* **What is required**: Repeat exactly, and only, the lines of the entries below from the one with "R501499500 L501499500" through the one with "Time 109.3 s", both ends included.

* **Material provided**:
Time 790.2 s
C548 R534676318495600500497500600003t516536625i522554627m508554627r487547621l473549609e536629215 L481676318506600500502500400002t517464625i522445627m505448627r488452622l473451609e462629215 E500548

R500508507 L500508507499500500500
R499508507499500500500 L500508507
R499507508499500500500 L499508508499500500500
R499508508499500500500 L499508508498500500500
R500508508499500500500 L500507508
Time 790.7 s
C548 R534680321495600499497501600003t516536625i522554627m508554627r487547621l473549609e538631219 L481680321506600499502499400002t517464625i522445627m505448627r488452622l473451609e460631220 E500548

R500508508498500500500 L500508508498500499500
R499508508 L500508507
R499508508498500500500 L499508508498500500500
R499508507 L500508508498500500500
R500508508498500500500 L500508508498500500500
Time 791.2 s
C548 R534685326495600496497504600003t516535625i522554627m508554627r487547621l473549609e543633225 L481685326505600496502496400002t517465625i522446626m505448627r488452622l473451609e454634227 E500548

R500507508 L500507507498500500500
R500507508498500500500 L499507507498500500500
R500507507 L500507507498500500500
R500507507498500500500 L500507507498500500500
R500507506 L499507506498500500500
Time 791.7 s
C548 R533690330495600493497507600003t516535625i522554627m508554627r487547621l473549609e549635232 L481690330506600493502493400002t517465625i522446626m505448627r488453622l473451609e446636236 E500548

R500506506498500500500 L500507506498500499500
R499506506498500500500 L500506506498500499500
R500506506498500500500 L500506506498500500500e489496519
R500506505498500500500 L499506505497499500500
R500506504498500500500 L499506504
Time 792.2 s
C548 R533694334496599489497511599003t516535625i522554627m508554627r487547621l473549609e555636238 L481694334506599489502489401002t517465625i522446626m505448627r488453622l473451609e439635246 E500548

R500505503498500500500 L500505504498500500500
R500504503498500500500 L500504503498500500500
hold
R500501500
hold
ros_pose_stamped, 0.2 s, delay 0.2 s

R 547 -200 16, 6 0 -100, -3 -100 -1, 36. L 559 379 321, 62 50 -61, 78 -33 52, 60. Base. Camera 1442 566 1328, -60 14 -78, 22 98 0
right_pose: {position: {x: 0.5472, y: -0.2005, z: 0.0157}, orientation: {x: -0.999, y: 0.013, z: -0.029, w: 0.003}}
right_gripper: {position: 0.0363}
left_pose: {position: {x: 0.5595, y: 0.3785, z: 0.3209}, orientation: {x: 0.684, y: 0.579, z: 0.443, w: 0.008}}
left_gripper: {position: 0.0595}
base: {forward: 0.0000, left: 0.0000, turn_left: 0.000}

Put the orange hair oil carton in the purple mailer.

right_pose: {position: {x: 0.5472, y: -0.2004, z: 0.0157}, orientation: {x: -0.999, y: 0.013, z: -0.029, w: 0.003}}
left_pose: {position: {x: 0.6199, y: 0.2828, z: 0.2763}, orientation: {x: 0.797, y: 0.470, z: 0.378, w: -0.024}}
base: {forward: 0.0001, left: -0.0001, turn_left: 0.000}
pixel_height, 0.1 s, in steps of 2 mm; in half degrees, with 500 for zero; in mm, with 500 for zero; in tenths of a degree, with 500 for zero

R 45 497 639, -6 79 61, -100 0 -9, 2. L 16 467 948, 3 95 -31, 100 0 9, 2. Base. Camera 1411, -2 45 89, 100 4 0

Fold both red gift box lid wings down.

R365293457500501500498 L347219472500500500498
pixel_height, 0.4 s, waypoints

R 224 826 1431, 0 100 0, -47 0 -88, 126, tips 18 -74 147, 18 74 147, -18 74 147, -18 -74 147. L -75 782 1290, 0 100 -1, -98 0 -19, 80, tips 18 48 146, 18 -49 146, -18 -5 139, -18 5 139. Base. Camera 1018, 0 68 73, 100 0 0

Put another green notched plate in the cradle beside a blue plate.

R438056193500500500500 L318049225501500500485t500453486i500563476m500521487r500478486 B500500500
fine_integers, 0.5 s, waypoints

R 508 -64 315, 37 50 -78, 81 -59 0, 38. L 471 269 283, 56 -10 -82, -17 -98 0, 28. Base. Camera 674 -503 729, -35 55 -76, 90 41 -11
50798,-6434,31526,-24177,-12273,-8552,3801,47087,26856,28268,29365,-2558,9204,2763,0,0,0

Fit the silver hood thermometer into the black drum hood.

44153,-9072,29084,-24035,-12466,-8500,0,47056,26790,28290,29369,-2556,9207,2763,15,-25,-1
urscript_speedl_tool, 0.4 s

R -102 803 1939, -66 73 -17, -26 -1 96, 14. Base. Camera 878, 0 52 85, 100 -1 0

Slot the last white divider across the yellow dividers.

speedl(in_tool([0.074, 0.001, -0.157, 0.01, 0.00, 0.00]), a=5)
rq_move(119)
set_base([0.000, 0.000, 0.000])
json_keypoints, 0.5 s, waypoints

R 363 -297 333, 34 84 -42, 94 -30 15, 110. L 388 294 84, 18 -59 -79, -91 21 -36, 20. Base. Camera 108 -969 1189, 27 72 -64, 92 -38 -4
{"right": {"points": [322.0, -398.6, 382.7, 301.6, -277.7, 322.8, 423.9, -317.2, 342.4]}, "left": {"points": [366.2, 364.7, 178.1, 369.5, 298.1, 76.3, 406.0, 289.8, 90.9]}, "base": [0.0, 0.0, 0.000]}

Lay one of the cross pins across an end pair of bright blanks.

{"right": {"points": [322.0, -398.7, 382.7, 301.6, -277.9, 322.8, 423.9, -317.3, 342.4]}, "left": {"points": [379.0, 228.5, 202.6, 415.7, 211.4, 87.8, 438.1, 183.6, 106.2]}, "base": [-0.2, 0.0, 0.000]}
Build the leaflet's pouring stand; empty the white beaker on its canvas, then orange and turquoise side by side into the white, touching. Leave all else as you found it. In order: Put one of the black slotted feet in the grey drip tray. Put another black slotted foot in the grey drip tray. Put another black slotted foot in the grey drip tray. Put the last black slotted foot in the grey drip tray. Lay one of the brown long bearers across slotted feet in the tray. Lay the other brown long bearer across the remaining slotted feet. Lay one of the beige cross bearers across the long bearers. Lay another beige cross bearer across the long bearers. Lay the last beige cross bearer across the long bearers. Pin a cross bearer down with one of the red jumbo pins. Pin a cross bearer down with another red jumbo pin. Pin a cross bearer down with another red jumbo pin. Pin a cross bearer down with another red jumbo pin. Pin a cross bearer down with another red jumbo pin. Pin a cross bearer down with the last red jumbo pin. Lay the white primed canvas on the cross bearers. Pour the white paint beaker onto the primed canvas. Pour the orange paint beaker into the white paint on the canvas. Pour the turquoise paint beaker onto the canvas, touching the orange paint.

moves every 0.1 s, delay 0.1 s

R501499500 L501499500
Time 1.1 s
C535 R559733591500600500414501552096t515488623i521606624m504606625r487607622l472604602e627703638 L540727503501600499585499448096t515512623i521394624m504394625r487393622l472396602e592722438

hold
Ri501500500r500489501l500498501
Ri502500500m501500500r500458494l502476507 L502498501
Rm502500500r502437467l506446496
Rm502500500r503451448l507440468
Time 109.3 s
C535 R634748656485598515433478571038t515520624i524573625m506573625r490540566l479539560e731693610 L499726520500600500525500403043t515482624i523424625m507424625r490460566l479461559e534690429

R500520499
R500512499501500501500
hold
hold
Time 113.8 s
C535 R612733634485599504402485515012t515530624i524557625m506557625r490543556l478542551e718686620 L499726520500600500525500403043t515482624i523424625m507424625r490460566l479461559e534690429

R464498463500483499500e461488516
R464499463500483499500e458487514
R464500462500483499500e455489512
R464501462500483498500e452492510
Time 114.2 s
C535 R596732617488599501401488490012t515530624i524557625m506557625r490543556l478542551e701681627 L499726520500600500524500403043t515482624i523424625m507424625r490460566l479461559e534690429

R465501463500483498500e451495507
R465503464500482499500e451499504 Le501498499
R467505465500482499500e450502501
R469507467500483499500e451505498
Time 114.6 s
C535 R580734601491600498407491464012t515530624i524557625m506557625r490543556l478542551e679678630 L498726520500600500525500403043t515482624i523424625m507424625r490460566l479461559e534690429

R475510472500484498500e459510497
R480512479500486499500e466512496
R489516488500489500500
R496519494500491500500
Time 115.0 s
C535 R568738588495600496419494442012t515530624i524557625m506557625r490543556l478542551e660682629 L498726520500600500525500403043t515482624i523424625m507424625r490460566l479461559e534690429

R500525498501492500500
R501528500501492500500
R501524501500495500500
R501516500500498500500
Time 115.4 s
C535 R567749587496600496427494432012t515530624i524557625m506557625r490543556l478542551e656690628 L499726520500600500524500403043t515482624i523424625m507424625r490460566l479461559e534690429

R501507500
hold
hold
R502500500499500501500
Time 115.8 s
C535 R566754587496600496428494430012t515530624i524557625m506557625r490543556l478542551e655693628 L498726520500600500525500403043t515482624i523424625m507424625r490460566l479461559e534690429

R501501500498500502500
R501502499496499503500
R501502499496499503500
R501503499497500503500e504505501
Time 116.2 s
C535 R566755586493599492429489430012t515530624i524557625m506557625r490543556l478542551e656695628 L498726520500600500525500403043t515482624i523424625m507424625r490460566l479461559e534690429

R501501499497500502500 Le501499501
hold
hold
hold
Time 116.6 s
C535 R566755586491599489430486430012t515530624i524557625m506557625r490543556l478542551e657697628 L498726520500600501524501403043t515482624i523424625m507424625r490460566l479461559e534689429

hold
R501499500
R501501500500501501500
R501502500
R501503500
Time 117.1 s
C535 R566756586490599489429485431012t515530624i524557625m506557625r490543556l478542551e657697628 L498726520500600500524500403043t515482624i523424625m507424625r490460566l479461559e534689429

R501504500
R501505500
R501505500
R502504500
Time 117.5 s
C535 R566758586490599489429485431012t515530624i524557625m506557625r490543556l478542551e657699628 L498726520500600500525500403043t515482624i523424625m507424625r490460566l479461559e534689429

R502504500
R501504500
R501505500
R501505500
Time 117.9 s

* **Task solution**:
R501499500 L501499500
Time 1.1 s
C535 R559733591500600500414501552096t515488623i521606624m504606625r487607622l472604602e627703638 L540727503501600499585499448096t515512623i521394624m504394625r487393622l472396602e592722438

hold
Ri501500500r500489501l500498501
Ri502500500m501500500r500458494l502476507 L502498501
Rm502500500r502437467l506446496
Rm502500500r503451448l507440468
Time 109.3 s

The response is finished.